How often should I run vulnerability scans?

When a vulnerability is introduced to a website or service, the clock starts ticking on a window of opportunity for attackers to exploit it before the organisation operating the service notices the vulnerability and remediates it. In cybersecurity this is known as the “attack window” for a vulnerability. The longer the attack window is open, the greater the opportunity for attackers and hence the greater the risk to the organisation.

The key advantage of vulnerability scanning is its ability to be executed as often as required. This means that it can be leveraged to detect vulnerabilities much sooner.  This allows them to be quickly remediated and to reduce the time available for attackers to exploit them.

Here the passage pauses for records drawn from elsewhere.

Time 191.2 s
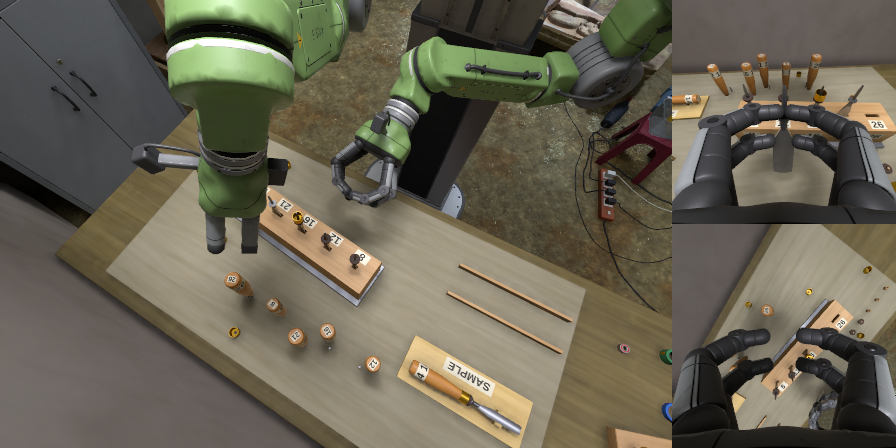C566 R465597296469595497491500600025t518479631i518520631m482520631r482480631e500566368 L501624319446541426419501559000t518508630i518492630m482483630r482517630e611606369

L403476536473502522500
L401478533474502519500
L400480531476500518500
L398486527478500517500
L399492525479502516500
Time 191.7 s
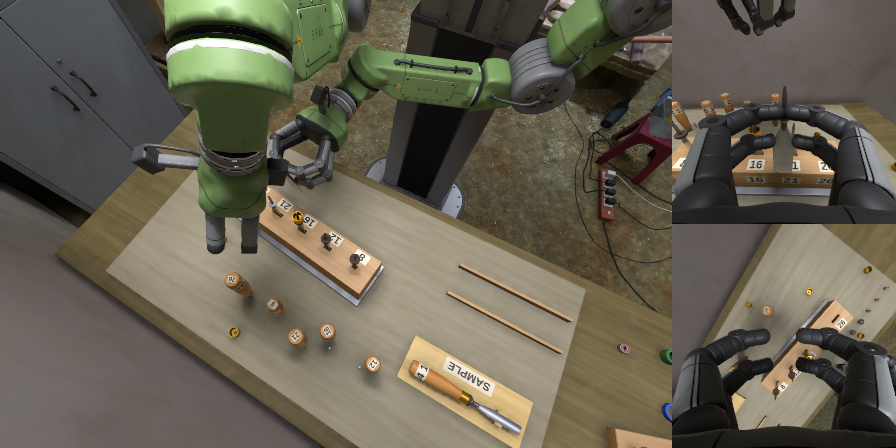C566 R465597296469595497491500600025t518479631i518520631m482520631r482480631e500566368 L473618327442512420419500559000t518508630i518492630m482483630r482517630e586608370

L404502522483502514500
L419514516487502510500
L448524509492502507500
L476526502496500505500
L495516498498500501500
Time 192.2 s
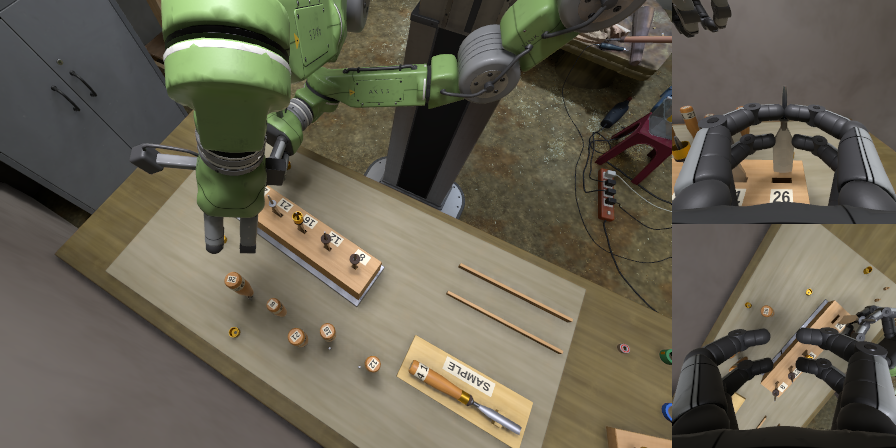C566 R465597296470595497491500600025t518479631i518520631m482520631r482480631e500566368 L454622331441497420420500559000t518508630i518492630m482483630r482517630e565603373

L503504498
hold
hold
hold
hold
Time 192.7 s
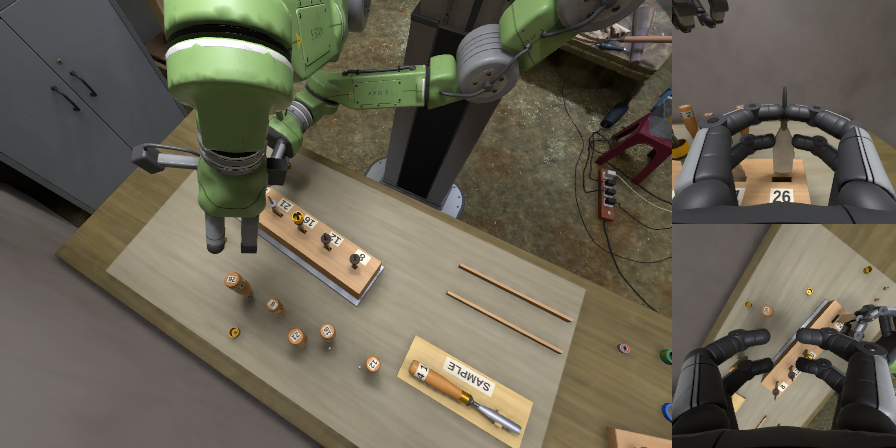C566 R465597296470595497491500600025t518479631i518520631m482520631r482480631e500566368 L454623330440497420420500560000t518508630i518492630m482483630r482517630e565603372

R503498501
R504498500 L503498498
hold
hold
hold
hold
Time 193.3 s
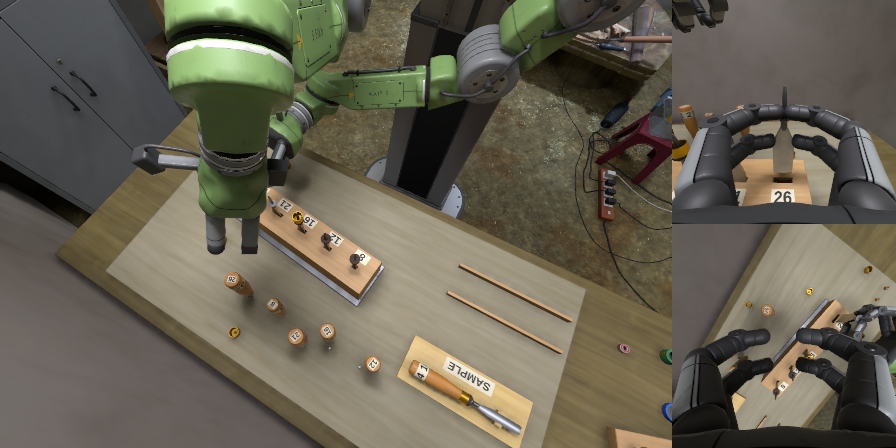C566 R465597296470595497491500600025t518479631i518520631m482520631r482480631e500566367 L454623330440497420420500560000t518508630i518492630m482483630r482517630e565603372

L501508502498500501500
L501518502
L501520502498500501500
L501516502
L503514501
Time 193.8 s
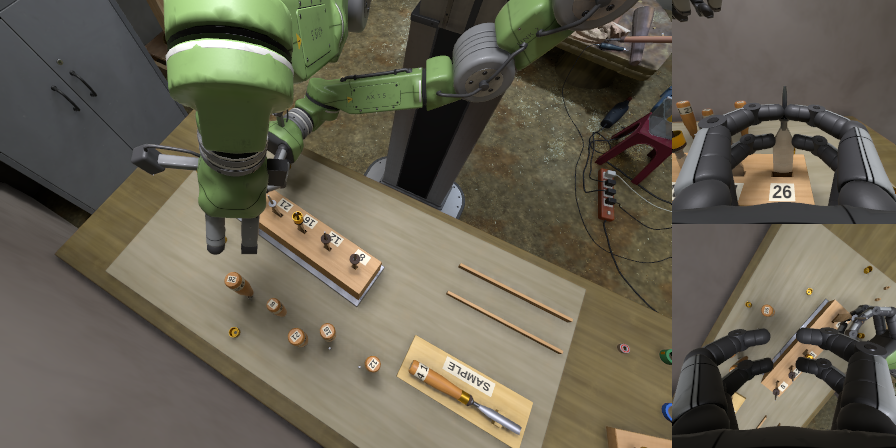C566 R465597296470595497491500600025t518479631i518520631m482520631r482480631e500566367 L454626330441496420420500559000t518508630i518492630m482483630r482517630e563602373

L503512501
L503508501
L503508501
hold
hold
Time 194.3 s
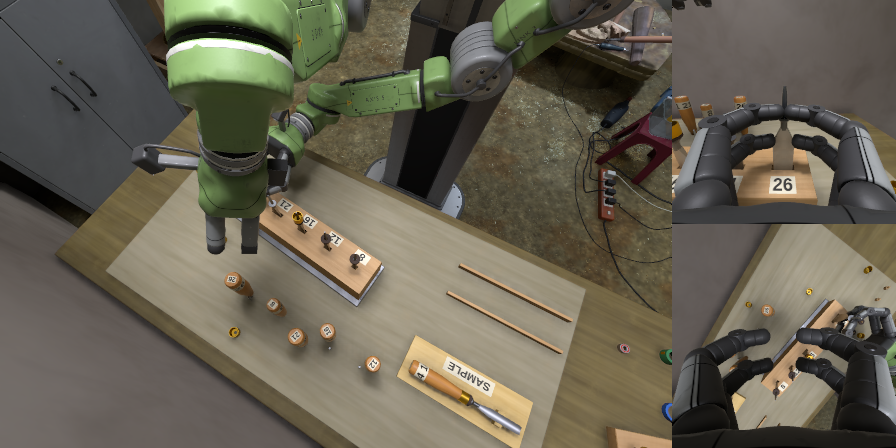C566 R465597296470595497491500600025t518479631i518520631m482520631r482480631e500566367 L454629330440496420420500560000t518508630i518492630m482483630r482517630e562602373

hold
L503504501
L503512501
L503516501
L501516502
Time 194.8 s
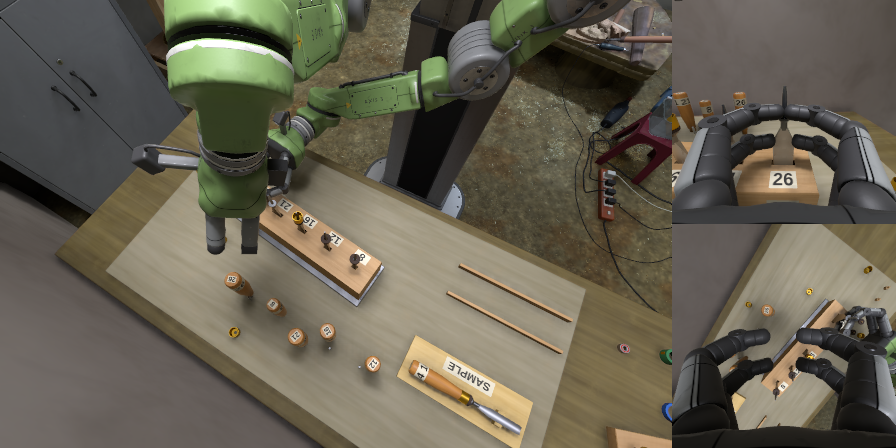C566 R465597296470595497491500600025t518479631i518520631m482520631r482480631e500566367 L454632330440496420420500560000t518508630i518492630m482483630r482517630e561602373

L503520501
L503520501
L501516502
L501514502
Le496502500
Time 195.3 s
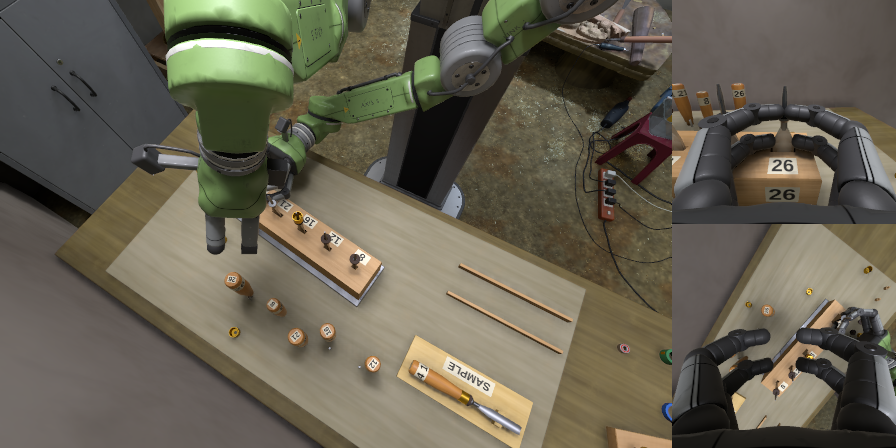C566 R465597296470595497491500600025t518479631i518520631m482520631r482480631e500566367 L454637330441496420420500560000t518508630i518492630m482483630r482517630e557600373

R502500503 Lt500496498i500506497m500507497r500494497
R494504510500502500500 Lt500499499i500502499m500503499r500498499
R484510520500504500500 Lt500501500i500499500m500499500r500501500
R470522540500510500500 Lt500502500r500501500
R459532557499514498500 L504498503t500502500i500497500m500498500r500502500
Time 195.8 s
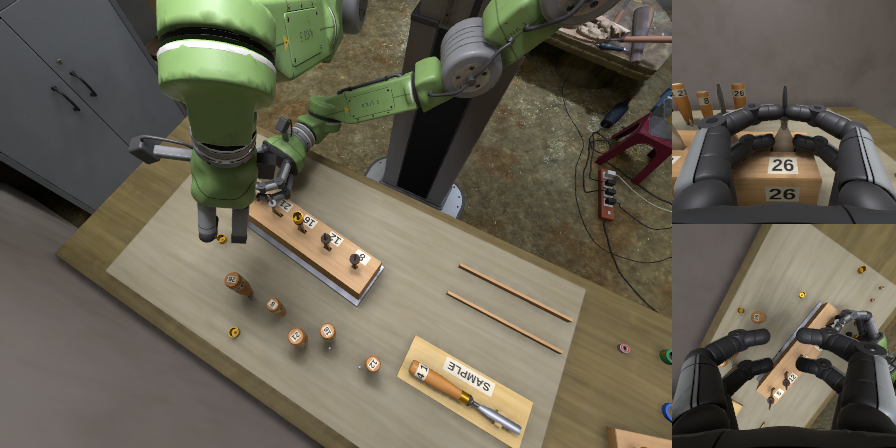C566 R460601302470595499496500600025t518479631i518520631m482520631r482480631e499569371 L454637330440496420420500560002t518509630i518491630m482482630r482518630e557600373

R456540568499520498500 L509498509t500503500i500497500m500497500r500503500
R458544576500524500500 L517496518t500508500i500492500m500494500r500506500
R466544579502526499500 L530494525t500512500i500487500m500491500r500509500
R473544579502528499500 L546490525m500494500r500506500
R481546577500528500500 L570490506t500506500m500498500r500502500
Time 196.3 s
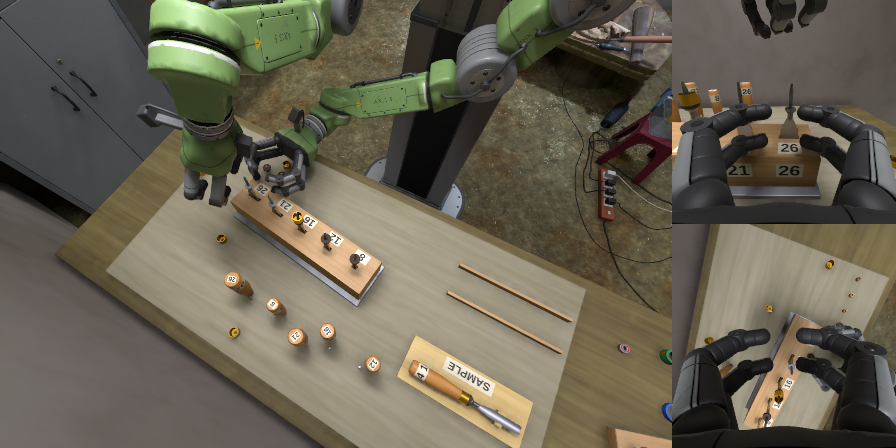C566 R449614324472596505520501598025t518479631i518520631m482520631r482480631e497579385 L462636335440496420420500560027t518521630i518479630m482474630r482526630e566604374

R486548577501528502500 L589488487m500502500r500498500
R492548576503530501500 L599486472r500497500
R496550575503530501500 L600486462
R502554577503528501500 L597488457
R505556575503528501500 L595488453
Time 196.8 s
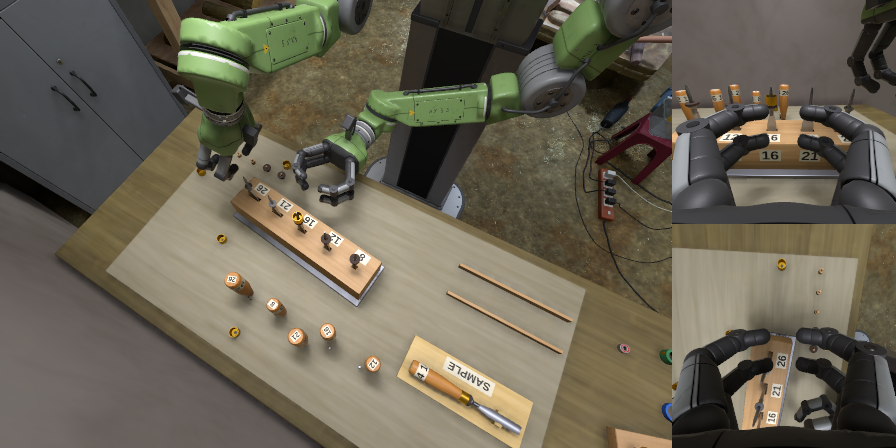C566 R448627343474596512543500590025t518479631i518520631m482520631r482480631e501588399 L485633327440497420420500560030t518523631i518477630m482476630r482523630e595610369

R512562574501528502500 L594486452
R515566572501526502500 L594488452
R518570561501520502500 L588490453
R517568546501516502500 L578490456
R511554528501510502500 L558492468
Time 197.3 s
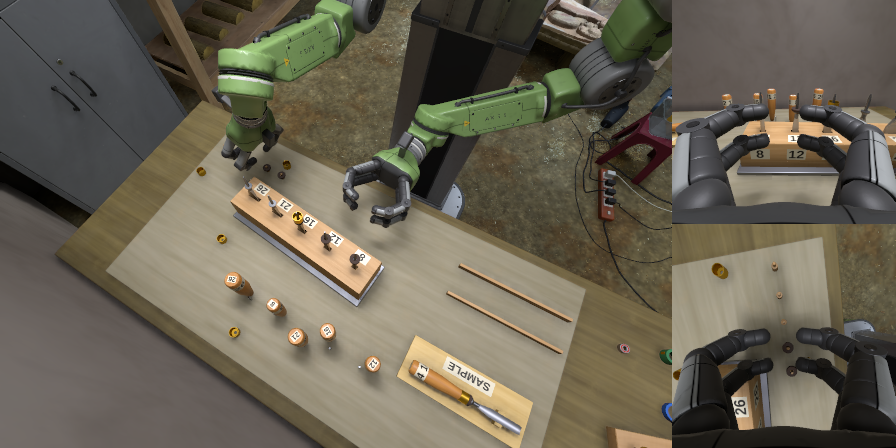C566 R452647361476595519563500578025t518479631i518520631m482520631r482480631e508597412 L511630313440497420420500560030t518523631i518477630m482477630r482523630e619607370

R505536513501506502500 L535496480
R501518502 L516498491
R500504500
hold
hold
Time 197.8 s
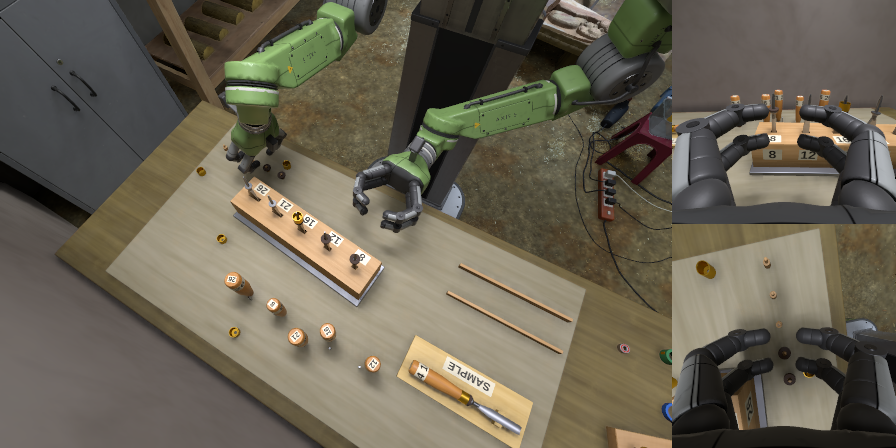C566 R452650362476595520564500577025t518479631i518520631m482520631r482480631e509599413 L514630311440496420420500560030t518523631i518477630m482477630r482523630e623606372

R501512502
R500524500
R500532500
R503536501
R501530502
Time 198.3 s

For all the strengths of penetration testing, it is not feasible to perform it weekly. A vulnerability introduced one week after a penetration test may go unnoticed for up to a year until the next penetration test is performed. Vulnerability scanning can help plug this gap. It “fills in” between scheduled penetration tests to uncover many common vulnerabilities almost as soon as they are introduced. Thus reducing the risks to you, your business, and your customers.

Doesn’t running scans more often increase workload and require more resources?

It seems intuitive to assume that running vulnerability scanning more often must surely require more – and potentially unmanageable – amounts of resources, including time commitments from already overburdened security teams.

However, this is typically not the case. Vulnerability scans operate very differently to penetration tests. They are “configure once, run forever”. That is, the scanning itself is completely automated. Once a scan profile is created to define how a scan should be performed, there is no additional burden between executing the scan once versions automatically re-execute on a repeating schedule as often as required. This can all be delivered for no additional cost. Nor even requiring any manual action or intervention for subsequent scans.

To understand why this is the case, we will take a look at some of the most commonly seen benefits cited by customers who have adopted an approach in which vulnerability scanning is performed more frequently in order to fully leverage their benefits, and how this is made possible.

Reduction in Workload Volatility

Managing workload for a security team is made especially challenging, the greater the volatility in workload. Preventing those days where everything lands all at once is key in establishing a manageable cadence and rhythm for a team that ensures the delivery of consistent performance.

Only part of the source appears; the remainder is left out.